Standards come and go, but good structure endures. The TCFD — the Task Force on Climate-related Financial Disclosures — gave the world its four-pillar framework for climate disclosure, and although the TCFD itself has now been folded into the ISSB, its structure lives on inside IFRS S2. For GCC financial institutions, understanding TCFD is not nostalgia; it is the foundation for the standard the region is adopting. This article explains it. It complements our note on IFRS S2 for banks.

The four pillars

The TCFD’s lasting contribution is its structure:

PillarWhat it covers
GovernanceBoard and management oversight of climate
StrategyClimate risks and opportunities; scenario analysis
Risk managementHow climate risk is identified, assessed and managed
Metrics & targetsThe data used to measure and manage climate

This is the same structure that now underpins IFRS S2 — and the CBUAE climate-risk regulation reflects it too.

From TCFD to ISSB

The TCFD did its job so well that it was absorbed into the global standard it inspired. Its monitoring responsibilities transferred to the ISSB, and IFRS S2 is effectively its successor — more prescriptive, more globally consistent, but built on the same four pillars.

TCFD didn’t disappear — it won. Its framework became the standard. Understanding it is the shortest path to IFRS S2 readiness.

Why it matters for GCC institutions

As GCC regulators converge on IFRS S2 — led by the Qatar Central Bank’s FY2026 mandate — the four pillars are the framework to master. A financial institution fluent in TCFD has the structure, governance and risk-management habits IFRS S2 requires; one starting cold has further to travel. For GCC banks and insurers, TCFD literacy is the on-ramp to compliant climate disclosure.

How ESGweise helps

ESGweise helps GCC financial institutions build TCFD-aligned climate disclosure as the foundation for IFRS S2 — establishing governance, strategy and scenario analysis, risk management, and metrics across the four pillars. See our reporting and strategy practices, our work with banking and financial services, and our wider map of sustainable finance in the GCC.

Conclusion

The TCFD gave climate disclosure its enduring structure — four pillars that now live inside IFRS S2 and the CBUAE regulation alike. For GCC financial institutions, understanding TCFD is the foundation for the ISSB-aligned future the region is adopting. The framework did not fade; it became the standard. Mastering it is the surest route to IFRS S2 readiness.

Frequently asked questions

What is the TCFD?

The Task Force on Climate-related Financial Disclosures (TCFD) developed a widely adopted framework for disclosing climate-related financial risks and opportunities, built on four pillars: governance, strategy, risk management, and metrics and targets.

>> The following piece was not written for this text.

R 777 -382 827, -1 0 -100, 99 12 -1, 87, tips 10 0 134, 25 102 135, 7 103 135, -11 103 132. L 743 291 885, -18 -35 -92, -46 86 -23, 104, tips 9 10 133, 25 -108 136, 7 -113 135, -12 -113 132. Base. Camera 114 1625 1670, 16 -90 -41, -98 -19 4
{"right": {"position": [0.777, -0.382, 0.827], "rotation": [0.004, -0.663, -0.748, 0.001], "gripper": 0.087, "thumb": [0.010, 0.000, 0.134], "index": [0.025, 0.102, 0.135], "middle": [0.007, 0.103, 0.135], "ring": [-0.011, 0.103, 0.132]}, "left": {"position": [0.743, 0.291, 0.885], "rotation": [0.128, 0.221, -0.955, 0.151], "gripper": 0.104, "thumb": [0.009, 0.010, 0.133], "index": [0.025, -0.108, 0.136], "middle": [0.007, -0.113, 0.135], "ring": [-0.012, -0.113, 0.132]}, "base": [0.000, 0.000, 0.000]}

It became the global reference for climate disclosure and shaped regulation and standards worldwide before being consolidated into the ISSB framework.

Is TCFD still relevant now that IFRS S2 exists?

Yes, structurally. The TCFD itself has been consolidated into the ISSB, and IFRS S2 is effectively its successor. But IFRS S2 is built directly on the four TCFD pillars, so understanding TCFD is the foundation for IFRS S2 readiness. Organisations that built TCFD-aligned disclosure have a head start on IFRS S2.

What are the four TCFD pillars?

Governance (board and management oversight of climate), strategy (climate risks and opportunities, including scenario analysis), risk management (how climate risk is identified and managed), and metrics and targets (the data, including emissions, used to measure and manage climate). IFRS S2 retains this exact structure.

Why does TCFD matter for GCC financial institutions?

Because it is the foundation beneath the standard the region is adopting. GCC regulators are converging on IFRS S2, which is built on the TCFD pillars. A financial institution that understands and has implemented TCFD-aligned disclosure is well positioned for IFRS S2, while one starting from scratch faces a steeper climb.